Il risultato delle urne fu di 12.717.923 voti a favore della Repubblica, contro i 10.719.284 a favore della Monarchia. Al nord Repubblica e Monarchia avevano ottenuto, rispettivamente il 64,8% ed il 35,2%. al centro il 63, 4% ed il 36,6%. La situazione era rovesciata al Sud, dove la Monarchia aveva vinto dappertutto con percentuali del 67,4% contro il 32,6%.

Il capoluogo di provincia più repubblicano era Ravenna con una percentuale del 91,2%; seguiva a ruota Forlì con l'88,3%. Siciliano i comuni più monarchici: Messina (85,4%) e Palermo (84,2%).

Il 13 giugno, Umberto II, "il re di maggio" (10 maggio-13 giugno 1946), partì per l’esilio e la XIII disposizione transitoria della nuova Costituzione vietò l'esercizio dei diritti politici ai membri e ai discendenti di Casa Savoia e l'ingresso in Italia ai discendenti maschi della famiglia.
I Savoia sono tornati in Italia solo il 15 marzo 2003, dopo 57 anni di esilio.

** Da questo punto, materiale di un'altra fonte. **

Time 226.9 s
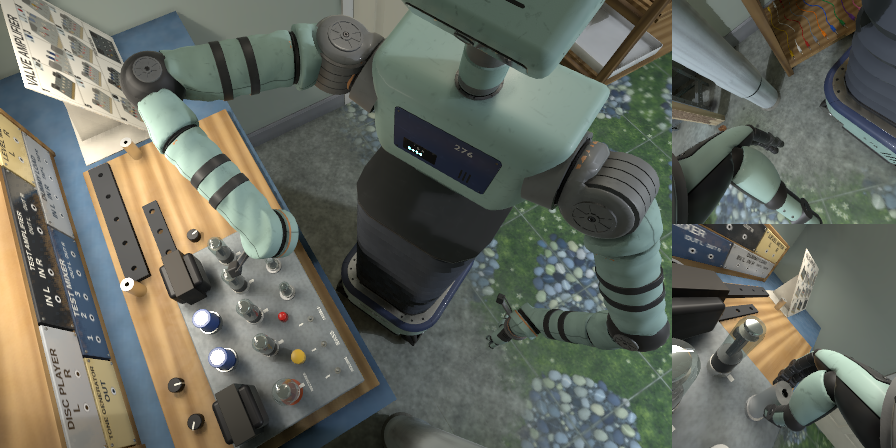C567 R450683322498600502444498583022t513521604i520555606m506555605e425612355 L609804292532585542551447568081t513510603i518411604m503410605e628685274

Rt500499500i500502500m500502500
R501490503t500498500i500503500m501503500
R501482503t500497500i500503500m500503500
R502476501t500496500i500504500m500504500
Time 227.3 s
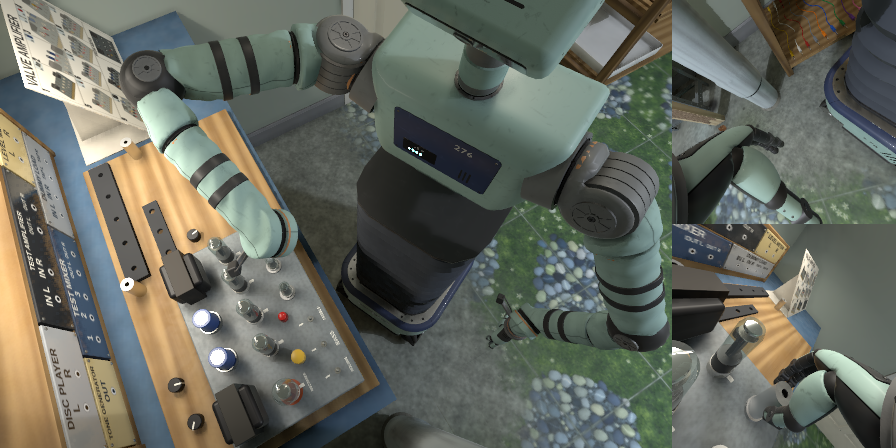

La festività nazionale del 2 giugno, data della fondazione della Repubblica italiana, venne istituita nel 1949. Nel 1977 venne soppressa a causa dell'elevato numero delle festività infrasettimanali e della loro negativa incidenza sulla produttività sia delle aziende che degli uffici pubblici e le celebrazioni furono spostate alla prima domenica di giugno.

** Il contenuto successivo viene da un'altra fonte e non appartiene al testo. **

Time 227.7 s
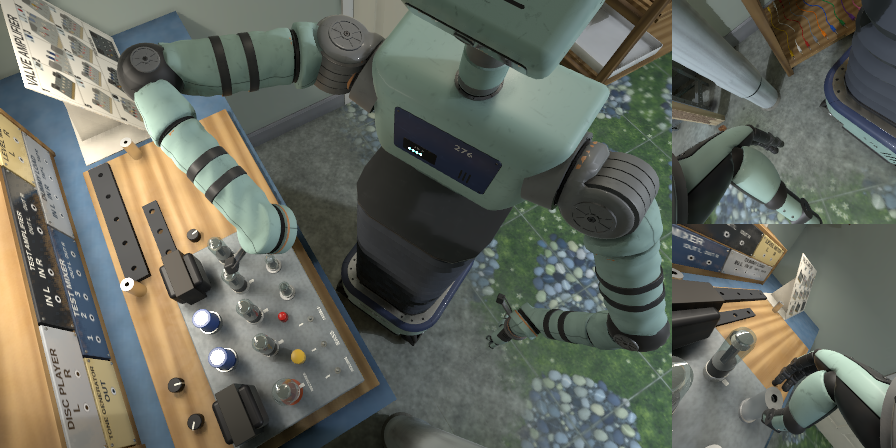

La festività è stata ripristinata nel 2001 con la Legge 20 novembre 2000 n.336, in quanto parte fondamentale della memoria storica italiana

-------------------------------------------------------------------------------------------------------------

Lo stemma della Repubblica Italiana:

 storia e significati


stemma della repubblica italiana

L'emblema della Repubblica Italiana è caratterizzato da tre elementi:

- la stella,

- la ruota dentata,

- i rami di ulivo e di quercia.

Cosa stanno ad indicare questi simboli e chi li ha ideati lo scoprirete nei paragrafi che seguono.....

 Il 5 maggio 1948, dopo una due concorsi pubblici, ottocento bozzetti presentati da circa 500 cittadini fra artisti e dilettanti, e un percorso creativo lungo due anni, l'Italia repubblicana ha il suo emblema: una stella dai bordi rossi posta su una ruota dentata ed entrambe circondate da un ramo d' ulivo, a sinistra, e da uno di quercia, a destra.

La vicenda ha inizio nell'ottobre del 1946, quando il Governo di De Gasperi istituì una apposita Commissione, che decise di bandire un concorso nazionale aperto a tutti, basato su poche tracce: esclusione rigorosa dei simboli di partito, inserimento della stella d'Italia, "ispirazione dal senso della terra e dei comuni". Ai primi cinque classificati sarebbe andato un premio di 10.000 lire.

A risultare vincitore fu Paolo Paschetto, di Torre Pellice, in provincia di Torino, professore di ornato all'Istituto di Belle Arti di Roma. Era di certo un artista polivalente, che passava dalla xilografia alla grafica, dall'olio all'affresco, dalla pittura religiosa al paesaggio e fu autore anche di numerosi francobolli, compresa "la rondine" della prima emissione italiana di posta aerea .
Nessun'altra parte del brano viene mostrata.